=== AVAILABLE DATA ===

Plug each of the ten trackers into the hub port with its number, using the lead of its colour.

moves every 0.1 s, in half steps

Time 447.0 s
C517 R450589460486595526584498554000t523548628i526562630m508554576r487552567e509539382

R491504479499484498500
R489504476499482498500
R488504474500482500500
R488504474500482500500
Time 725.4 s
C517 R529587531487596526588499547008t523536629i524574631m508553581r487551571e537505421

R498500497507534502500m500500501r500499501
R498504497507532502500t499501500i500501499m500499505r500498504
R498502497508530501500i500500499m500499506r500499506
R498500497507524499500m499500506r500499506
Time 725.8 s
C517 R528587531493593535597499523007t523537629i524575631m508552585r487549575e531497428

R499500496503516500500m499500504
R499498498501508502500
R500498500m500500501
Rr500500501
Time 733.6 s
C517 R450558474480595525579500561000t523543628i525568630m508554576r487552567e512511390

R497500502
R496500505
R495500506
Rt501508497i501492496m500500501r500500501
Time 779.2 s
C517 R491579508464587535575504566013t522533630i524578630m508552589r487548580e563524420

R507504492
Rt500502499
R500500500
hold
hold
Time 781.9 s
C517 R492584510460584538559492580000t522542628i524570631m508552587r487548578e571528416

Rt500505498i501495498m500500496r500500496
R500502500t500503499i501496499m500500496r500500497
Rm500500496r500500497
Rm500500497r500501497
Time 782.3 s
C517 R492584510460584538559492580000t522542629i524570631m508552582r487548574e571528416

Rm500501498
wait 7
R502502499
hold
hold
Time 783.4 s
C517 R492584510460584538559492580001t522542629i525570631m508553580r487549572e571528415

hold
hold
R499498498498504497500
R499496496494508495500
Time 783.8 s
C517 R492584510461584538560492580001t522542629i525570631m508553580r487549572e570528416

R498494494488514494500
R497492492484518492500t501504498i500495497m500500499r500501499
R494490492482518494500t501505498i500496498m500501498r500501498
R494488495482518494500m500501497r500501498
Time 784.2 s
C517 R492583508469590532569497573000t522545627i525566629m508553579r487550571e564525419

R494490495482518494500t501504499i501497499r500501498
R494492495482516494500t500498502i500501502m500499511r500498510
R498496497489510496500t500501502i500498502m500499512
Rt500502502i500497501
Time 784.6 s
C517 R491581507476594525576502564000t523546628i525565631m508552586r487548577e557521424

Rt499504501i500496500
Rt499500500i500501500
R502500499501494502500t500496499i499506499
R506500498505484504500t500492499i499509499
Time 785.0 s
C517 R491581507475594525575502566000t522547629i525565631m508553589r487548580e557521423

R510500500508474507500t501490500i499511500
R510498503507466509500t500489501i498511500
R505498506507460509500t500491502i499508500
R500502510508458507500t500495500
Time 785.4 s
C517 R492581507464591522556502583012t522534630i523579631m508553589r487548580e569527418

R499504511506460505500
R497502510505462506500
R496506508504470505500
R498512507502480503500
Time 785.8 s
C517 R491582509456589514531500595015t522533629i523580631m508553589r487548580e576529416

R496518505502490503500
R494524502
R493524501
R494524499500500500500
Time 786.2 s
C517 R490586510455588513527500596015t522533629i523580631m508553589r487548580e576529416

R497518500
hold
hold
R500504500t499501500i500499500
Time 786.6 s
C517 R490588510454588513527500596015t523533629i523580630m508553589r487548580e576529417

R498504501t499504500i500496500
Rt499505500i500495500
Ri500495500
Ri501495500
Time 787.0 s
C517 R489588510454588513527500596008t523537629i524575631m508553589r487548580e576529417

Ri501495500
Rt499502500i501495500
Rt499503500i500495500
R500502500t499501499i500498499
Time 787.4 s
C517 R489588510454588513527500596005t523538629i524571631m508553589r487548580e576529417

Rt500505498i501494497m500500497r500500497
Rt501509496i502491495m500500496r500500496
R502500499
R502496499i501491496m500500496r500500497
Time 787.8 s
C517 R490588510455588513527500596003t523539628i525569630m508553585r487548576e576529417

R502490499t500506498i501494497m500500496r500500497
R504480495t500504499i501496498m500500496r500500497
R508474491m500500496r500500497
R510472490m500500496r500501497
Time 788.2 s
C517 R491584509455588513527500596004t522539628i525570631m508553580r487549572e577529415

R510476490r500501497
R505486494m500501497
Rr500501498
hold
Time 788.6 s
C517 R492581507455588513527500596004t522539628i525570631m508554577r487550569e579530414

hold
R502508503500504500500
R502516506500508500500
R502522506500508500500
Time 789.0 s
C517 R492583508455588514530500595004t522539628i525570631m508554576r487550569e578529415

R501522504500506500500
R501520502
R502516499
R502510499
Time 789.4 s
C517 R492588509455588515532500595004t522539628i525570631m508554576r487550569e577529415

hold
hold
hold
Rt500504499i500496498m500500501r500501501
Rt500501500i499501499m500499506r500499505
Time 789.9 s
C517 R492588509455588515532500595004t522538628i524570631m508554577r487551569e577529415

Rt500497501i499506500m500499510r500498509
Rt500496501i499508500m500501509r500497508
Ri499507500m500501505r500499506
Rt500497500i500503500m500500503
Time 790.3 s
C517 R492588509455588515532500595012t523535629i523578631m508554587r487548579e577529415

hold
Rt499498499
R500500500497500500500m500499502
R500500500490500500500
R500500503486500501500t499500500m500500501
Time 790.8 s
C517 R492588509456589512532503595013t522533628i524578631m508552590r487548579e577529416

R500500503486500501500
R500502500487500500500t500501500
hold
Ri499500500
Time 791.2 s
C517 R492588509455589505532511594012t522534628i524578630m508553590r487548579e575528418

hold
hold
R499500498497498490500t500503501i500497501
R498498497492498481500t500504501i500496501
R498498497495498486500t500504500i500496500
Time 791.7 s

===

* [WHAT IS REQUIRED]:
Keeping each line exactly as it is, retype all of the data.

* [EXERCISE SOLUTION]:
Plug each of the ten trackers into the hub port with its number, using the lead of its colour.

moves every 0.1 s, in half steps

Time 447.0 s
C517 R450589460486595526584498554000t523548628i526562630m508554576r487552567e509539382

R491504479499484498500
R489504476499482498500
R488504474500482500500
R488504474500482500500
Time 725.4 s
C517 R529587531487596526588499547008t523536629i524574631m508553581r487551571e537505421

R498500497507534502500m500500501r500499501
R498504497507532502500t499501500i500501499m500499505r500498504
R498502497508530501500i500500499m500499506r500499506
R498500497507524499500m499500506r500499506
Time 725.8 s
C517 R528587531493593535597499523007t523537629i524575631m508552585r487549575e531497428

R499500496503516500500m499500504
R499498498501508502500
R500498500m500500501
Rr500500501
Time 733.6 s
C517 R450558474480595525579500561000t523543628i525568630m508554576r487552567e512511390

R497500502
R496500505
R495500506
Rt501508497i501492496m500500501r500500501
Time 779.2 s
C517 R491579508464587535575504566013t522533630i524578630m508552589r487548580e563524420

R507504492
Rt500502499
R500500500
hold
hold
Time 781.9 s
C517 R492584510460584538559492580000t522542628i524570631m508552587r487548578e571528416

Rt500505498i501495498m500500496r500500496
R500502500t500503499i501496499m500500496r500500497
Rm500500496r500500497
Rm500500497r500501497
Time 782.3 s
C517 R492584510460584538559492580000t522542629i524570631m508552582r487548574e571528416

Rm500501498
wait 7
R502502499
hold
hold
Time 783.4 s
C517 R492584510460584538559492580001t522542629i525570631m508553580r487549572e571528415

hold
hold
R499498498498504497500
R499496496494508495500
Time 783.8 s
C517 R492584510461584538560492580001t522542629i525570631m508553580r487549572e570528416

R498494494488514494500
R497492492484518492500t501504498i500495497m500500499r500501499
R494490492482518494500t501505498i500496498m500501498r500501498
R494488495482518494500m500501497r500501498
Time 784.2 s
C517 R492583508469590532569497573000t522545627i525566629m508553579r487550571e564525419

R494490495482518494500t501504499i501497499r500501498
R494492495482516494500t500498502i500501502m500499511r500498510
R498496497489510496500t500501502i500498502m500499512
Rt500502502i500497501
Time 784.6 s
C517 R491581507476594525576502564000t523546628i525565631m508552586r487548577e557521424

Rt499504501i500496500
Rt499500500i500501500
R502500499501494502500t500496499i499506499
R506500498505484504500t500492499i499509499
Time 785.0 s
C517 R491581507475594525575502566000t522547629i525565631m508553589r487548580e557521423

R510500500508474507500t501490500i499511500
R510498503507466509500t500489501i498511500
R505498506507460509500t500491502i499508500
R500502510508458507500t500495500
Time 785.4 s
C517 R492581507464591522556502583012t522534630i523579631m508553589r487548580e569527418

R499504511506460505500
R497502510505462506500
R496506508504470505500
R498512507502480503500
Time 785.8 s
C517 R491582509456589514531500595015t522533629i523580631m508553589r487548580e576529416

R496518505502490503500
R494524502
R493524501
R494524499500500500500
Time 786.2 s
C517 R490586510455588513527500596015t522533629i523580631m508553589r487548580e576529416

R497518500
hold
hold
R500504500t499501500i500499500
Time 786.6 s
C517 R490588510454588513527500596015t523533629i523580630m508553589r487548580e576529417

R498504501t499504500i500496500
Rt499505500i500495500
Ri500495500
Ri501495500
Time 787.0 s
C517 R489588510454588513527500596008t523537629i524575631m508553589r487548580e576529417

Ri501495500
Rt499502500i501495500
Rt499503500i500495500
R500502500t499501499i500498499
Time 787.4 s
C517 R489588510454588513527500596005t523538629i524571631m508553589r487548580e576529417

Rt500505498i501494497m500500497r500500497
Rt501509496i502491495m500500496r500500496
R502500499
R502496499i501491496m500500496r500500497
Time 787.8 s
C517 R490588510455588513527500596003t523539628i525569630m508553585r487548576e576529417

R502490499t500506498i501494497m500500496r500500497
R504480495t500504499i501496498m500500496r500500497
R508474491m500500496r500500497
R510472490m500500496r500501497
Time 788.2 s
C517 R491584509455588513527500596004t522539628i525570631m508553580r487549572e577529415

R510476490r500501497
R505486494m500501497
Rr500501498
hold
Time 788.6 s
C517 R492581507455588513527500596004t522539628i525570631m508554577r487550569e579530414

hold
R502508503500504500500
R502516506500508500500
R502522506500508500500
Time 789.0 s
C517 R492583508455588514530500595004t522539628i525570631m508554576r487550569e578529415

R501522504500506500500
R501520502
R502516499
R502510499
Time 789.4 s
C517 R492588509455588515532500595004t522539628i525570631m508554576r487550569e577529415

hold
hold
hold
Rt500504499i500496498m500500501r500501501
Rt500501500i499501499m500499506r500499505
Time 789.9 s
C517 R492588509455588515532500595004t522538628i524570631m508554577r487551569e577529415

Rt500497501i499506500m500499510r500498509
Rt500496501i499508500m500501509r500497508
Ri499507500m500501505r500499506
Rt500497500i500503500m500500503
Time 790.3 s
C517 R492588509455588515532500595012t523535629i523578631m508554587r487548579e577529415

hold
Rt499498499
R500500500497500500500m500499502
R500500500490500500500
R500500503486500501500t499500500m500500501
Time 790.8 s
C517 R492588509456589512532503595013t522533628i524578631m508552590r487548579e577529416

R500500503486500501500
R500502500487500500500t500501500
hold
Ri499500500
Time 791.2 s
C517 R492588509455589505532511594012t522534628i524578630m508553590r487548579e575528418

hold
hold
R499500498497498490500t500503501i500497501
R498498497492498481500t500504501i500496501
R498498497495498486500t500504500i500496500
Time 791.7 s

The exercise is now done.